Tuesday, March 15, 2016

Stuff

I am a stuff person. I don't mean that I'm materialistic; to the contrary. I am drawn to things not because of their cost, but because of their personality, or history, or what they evoke in me. If I purchase something, the likely hood that it will ever be discarded into the garage sale realm is slim. Unlike the decluttering  and organizational books advise, I can not eliminate the things in my home which I don't find useful or beautiful, because I don't have such things. I love things for their, texture, their weight, their smell, for the storied past of those who have held them before.

When I was a child, I used to go with my mother to her grandmother's house. My great-grandparents had a house in town and a house in the country, so that when grandma Bessie passed away, grandpa Jess moved to town, and left the country house virtually untouched: sugar in the canisters, clothes in the closet, talcum powder in the loo. I played with toys there: an old Farris wheel that played music. I always had a vague notion that I could sense history, not in a grand sense, but in the small mundane miracle of someone else's daily life, children, a mother, a home...

The same is true with old books, generations before me, holding these selfsame sheaves of paper, living this tale beyond their own. Their weight and scent draws me in, as does their timelessness.

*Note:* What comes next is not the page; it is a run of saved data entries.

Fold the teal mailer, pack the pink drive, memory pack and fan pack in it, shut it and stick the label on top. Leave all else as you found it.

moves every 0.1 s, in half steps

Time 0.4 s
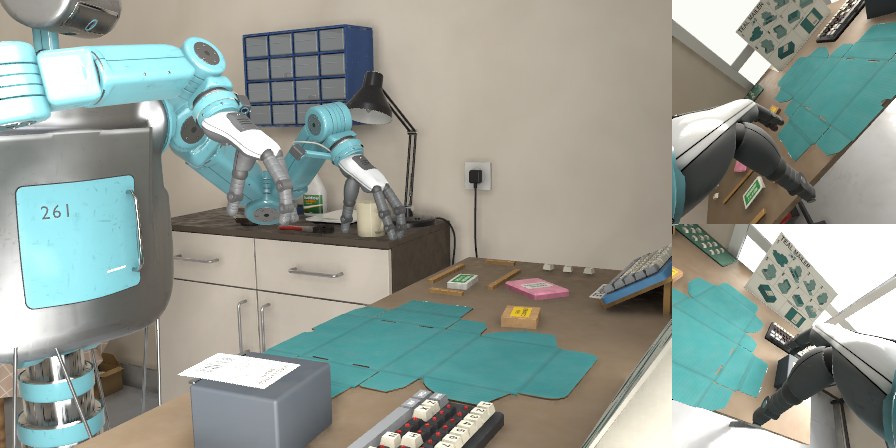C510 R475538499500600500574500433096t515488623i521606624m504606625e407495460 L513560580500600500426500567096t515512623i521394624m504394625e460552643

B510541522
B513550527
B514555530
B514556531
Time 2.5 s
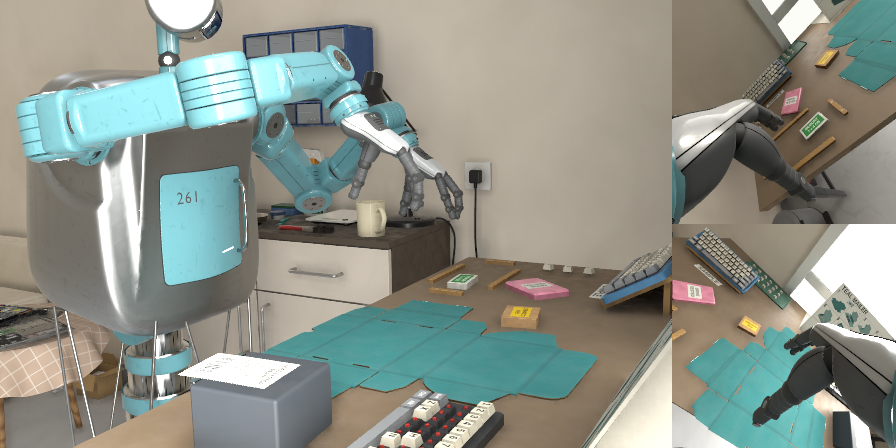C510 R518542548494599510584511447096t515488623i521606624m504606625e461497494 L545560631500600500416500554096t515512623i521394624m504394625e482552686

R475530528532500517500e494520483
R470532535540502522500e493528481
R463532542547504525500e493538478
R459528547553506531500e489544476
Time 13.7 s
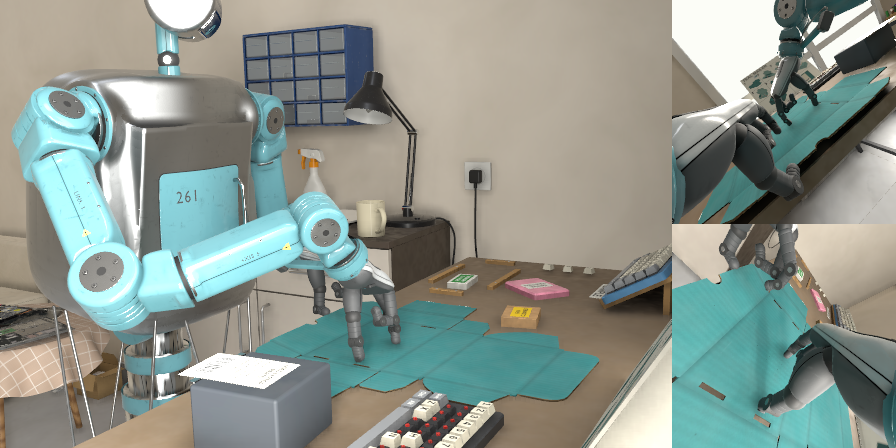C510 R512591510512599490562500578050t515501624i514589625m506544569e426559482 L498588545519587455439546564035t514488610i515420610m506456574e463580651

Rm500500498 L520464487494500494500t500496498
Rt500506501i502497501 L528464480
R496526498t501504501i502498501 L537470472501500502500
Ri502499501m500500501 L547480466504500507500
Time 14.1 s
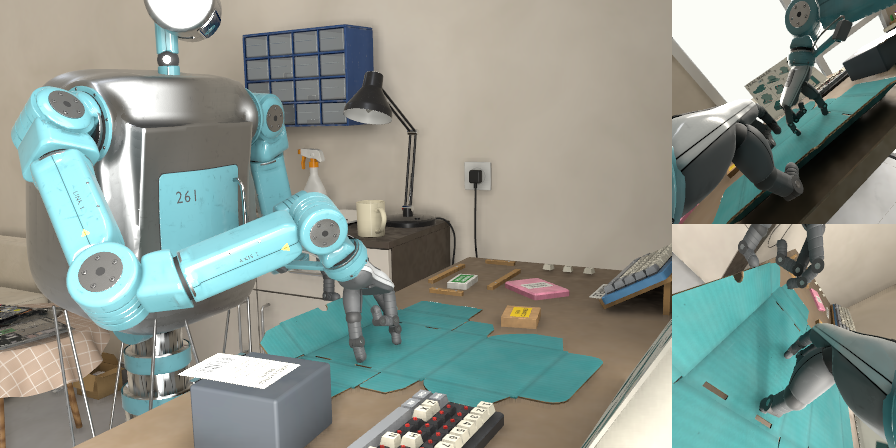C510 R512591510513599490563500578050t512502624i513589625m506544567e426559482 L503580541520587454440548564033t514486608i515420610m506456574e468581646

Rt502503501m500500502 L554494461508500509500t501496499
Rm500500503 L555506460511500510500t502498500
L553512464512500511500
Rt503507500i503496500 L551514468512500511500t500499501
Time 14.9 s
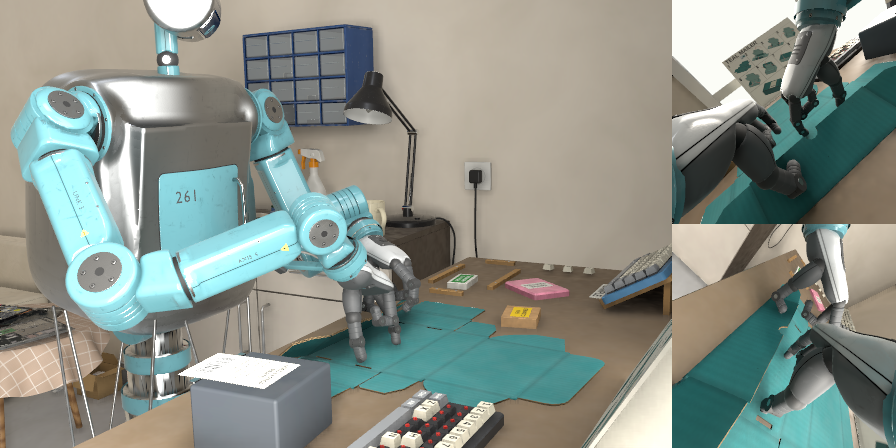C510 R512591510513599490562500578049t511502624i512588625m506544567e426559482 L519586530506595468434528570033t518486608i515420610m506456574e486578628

And new things, I believe I give a piece of my spirit to the things I choose to surround myself with. People have called my taste eclectic, I wondered if that was a platitude for "You have a lot of strange junk.", but it doesn't matter, our home sings a song of who we are as a family. I designed it when I wasn't singing, and every pent up expression of our love story flowed out of me as I chose windows,and faucets, and light fixtures, and it's harmony may be strange to some, but it is comforting and beautiful to us: the song of a homeland, and I hope, generations from now when I am gone, and my children's children's children come here, they hear it in their spirit, and it teaches them about where they came from and those who have lived and loved and gone before. Perhaps to you, they are just things, but to me they are stories of lives well lived.